Le gouvernement du PP sera probablement investi fin décembre. Les
Espagnols découvriront alors progressivement ce que signifie le changement
promis.
"Si Mariano Rajoy n'affronte pas trois grèves générales
la première année, cela signifiera qu'il ne fait pas le nécessaire"
estimait mercredi à Telemadrid l'analyste J. Pomes, suggérant
par là d'inévitables nouveaux coups de hache dans le social.

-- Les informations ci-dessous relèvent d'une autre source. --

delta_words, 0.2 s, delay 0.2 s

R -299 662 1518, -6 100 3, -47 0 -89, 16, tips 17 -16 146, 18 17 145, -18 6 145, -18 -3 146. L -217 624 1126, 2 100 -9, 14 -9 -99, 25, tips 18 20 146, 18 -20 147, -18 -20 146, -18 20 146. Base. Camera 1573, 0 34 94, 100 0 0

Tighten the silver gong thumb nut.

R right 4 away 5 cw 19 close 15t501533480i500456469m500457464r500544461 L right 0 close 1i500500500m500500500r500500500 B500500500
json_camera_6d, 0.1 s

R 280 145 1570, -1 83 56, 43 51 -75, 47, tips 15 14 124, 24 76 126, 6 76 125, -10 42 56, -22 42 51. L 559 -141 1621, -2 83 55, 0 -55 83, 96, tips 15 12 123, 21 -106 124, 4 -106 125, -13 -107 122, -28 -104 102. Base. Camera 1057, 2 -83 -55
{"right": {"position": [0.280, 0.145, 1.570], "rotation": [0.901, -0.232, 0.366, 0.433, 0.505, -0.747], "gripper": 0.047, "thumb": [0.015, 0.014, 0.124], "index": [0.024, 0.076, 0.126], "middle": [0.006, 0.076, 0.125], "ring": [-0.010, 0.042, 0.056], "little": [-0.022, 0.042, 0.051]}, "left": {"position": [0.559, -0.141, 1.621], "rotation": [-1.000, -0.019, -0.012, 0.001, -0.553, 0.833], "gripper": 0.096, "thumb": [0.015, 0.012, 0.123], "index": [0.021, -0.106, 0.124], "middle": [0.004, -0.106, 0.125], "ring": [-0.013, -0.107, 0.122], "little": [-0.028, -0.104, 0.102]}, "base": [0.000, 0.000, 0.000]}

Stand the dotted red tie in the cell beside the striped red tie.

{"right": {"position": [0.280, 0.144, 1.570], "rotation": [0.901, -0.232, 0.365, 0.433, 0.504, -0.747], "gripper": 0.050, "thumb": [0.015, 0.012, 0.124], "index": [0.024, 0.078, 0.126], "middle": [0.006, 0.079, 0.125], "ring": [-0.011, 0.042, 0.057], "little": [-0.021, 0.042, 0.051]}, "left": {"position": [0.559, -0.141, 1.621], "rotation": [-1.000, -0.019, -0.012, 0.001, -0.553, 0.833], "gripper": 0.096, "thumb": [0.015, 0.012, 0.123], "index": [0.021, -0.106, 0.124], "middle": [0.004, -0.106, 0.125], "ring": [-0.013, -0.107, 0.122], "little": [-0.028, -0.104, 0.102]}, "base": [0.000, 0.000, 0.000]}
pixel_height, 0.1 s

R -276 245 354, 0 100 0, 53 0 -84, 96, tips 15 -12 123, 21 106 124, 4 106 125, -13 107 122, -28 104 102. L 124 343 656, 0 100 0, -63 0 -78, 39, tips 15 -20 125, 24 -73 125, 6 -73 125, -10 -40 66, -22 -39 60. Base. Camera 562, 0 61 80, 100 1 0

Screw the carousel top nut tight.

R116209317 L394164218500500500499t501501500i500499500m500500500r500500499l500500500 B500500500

Lors d'un meeting à Ceuta, la numéro deux du PP, Maria
Dolores de Cospedal, entrouvrait mercredi aussi la même perspective,
prédisant que
"certains qui n'ont jamais protesté jusqu'à
présent vont le faire avec intensité et la rue sera pleine
de manifestations et de pancartes. Mais peu importe, nous sommes préparés".
Réduire davantage le déficit budgétaire comme l'exige
l'UE,
"ne pas dépenser plus que ce qu'on engrange" comme promet
l'européen convaincu que dit être Mariano Rajoy, et d'autres
ajustements ne se feraient donc pas sans heurts. Contenue tant bien que mal
sous le mandat de M. Zapatero, l'immense frustration collective provoquée
en Espagne par l'austérité risque-t-elle d'exploser dans les
mains de la droite? Les "indignés", hostiles à
"l'Europe
des marchés" et au coût social de la défense de l'euro,
vont-ils se muer en force de frappe radicale? Les syndicats espagnols livreront-ils
pleinement bataille au PP après leurs soubresauts espacés contre
la rigueur sous le socialisme?
L'euro, piège mortel selon le Nobel d'économie Paul Krugman
Attendre la réponse à ces questions sera nécessaire
pour évaluer si, à Madrid, le retour au pouvoir de la
droite atténuera ou non la crise de la dette du Vieux Continent en
stabilisant l'Espagne, 4e puissance de la zone euro. Le risque est qu'au
lieu de technocrates de l'économie tels ceux imposés à
la tête de l'Italie et de la Grèce, technocrates aussi démunis
de légitimité populaire que l'état-major de la Commission
européenne, l'Espagne doive bientôt, elle, recourir à
des technocrates de l'ordre public.
Au-delà du cas espagnol, le prix Nobel d'économie 2008,
Paul
Krugman, écrivait le 25 octobre dans un article publié par
le quotidien El Pais que
"l'élite européenne, dans son arrogance,
a enfermé le continent dans un système monétaire recréant
la rigidité de l'étalon or et qui - comme l'étalon or
dans les années trente - s'est converti en piège mortel (...)
Vu la manière dont le système euro se comporte, il conviendrait
davantage à l'Europe qu'il s'effondre; au plus tôt le mieux".
Enfin, dans une optique plus large encore,
Rosendo
Fraga, directeur du think
tank argentin Centro de Estudios Nueva Mayoría, estimait le
20 octobre que
"l'émergence de la Chine comme puissance
globale et la revalorisation des matières premières ont rendu
non-viable le modèle de bien-être européen de l'après-guerre".
Autant dire, en péchant peut-être par excès, que le couple Merkozy
nous ferait naviguer sur un EuroTitanic.